We are supporting the networking team on P2P performance investigation. Generation support for Plutus V2 was started. We have collaborated with the Plutus team to get a SECP benchmark script, which is now ready for use, pending Plutus V2 support. The transaction generator has also been updated to the cardano-api changes.

Tracing

We ran an initial round of full-scale benchmarks for the new tracing system -- which uncovered a regression relative to legacy tracing, which is contrary to the local chain syncing benchmarks, that showed improvement instead. We added tracing to cardano-tracer, fixing some minor bugs on the way.

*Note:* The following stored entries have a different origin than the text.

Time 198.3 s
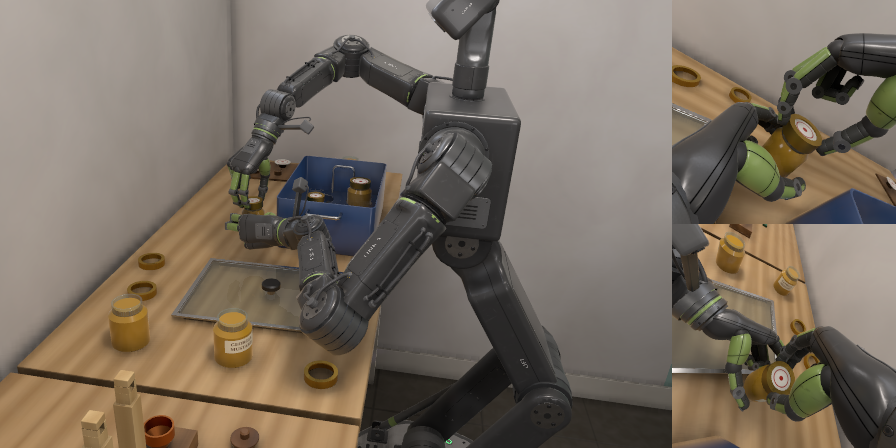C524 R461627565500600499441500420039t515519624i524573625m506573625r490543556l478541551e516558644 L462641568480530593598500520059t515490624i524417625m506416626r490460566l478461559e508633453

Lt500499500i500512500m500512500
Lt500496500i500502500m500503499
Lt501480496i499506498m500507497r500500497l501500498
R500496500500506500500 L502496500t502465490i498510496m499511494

Network and disk IO metrics are now collected once again and are integrated into analysis.

Infrastructure

The first iteration of the Nomad-based local workbench backend was completed -- it has reached feature parity with the existing supervisor backend. The next iteration started, bringing it closer to the cloud scenario, by deploying to separate Nomad tasks connected by a virtual network. This will serve as basis for CI and full cloud backends.

We designed and implemented the authoring pipeline for the performance data dictionary, which will be henceforth embedded in our performance reports. We are collaborating with SRE on production deployment of data publishing.

A number of smaller workbench, data analysis & reporting improvements have been made.

· 2 min read
Serge Kosyrev

High level summary

On the performance side, the team ran benchmarks for the the P2P feature and the 1.35.4 release. We finished a prototype for performance data publishing. We almost finished the local deployment backend for the workbench using the new SRE deployment infra. We worked on fixing and improving our data analysis pipeline.

On the tracing side, the team worked on isolating a critical issue causing message loss in the remote tracing backend. The issue was resolved and we now have proper end-to-end coverage for the scenario.

Executive summary

  • The new tracing system public release is getting closer, as we're resolving remaining rough edges that are discovered in full-scale deployments. The local benchmarks we ran were already showing improvement relative to legacy tracing, so we expect similar results at full scale.
  • The first (local deployment) iteration of benchmarking adopting the new SRE deployment infra is nearly done. We thank Michael Fellinger and Robin Stumm for their assistance. Two further phases remain: CI integration and cloud deployment.
  • The benchmarking data publishing prototype is ready. This serves as a springboard for both opening our performance assessment workflow (to support the wider Cardano developer community), and for data provision to the business community. Our next steps are to secure a permanent deployment for this mechanism and to integrate it into the benchmarking infrastructure. This requires collaboration with SRE.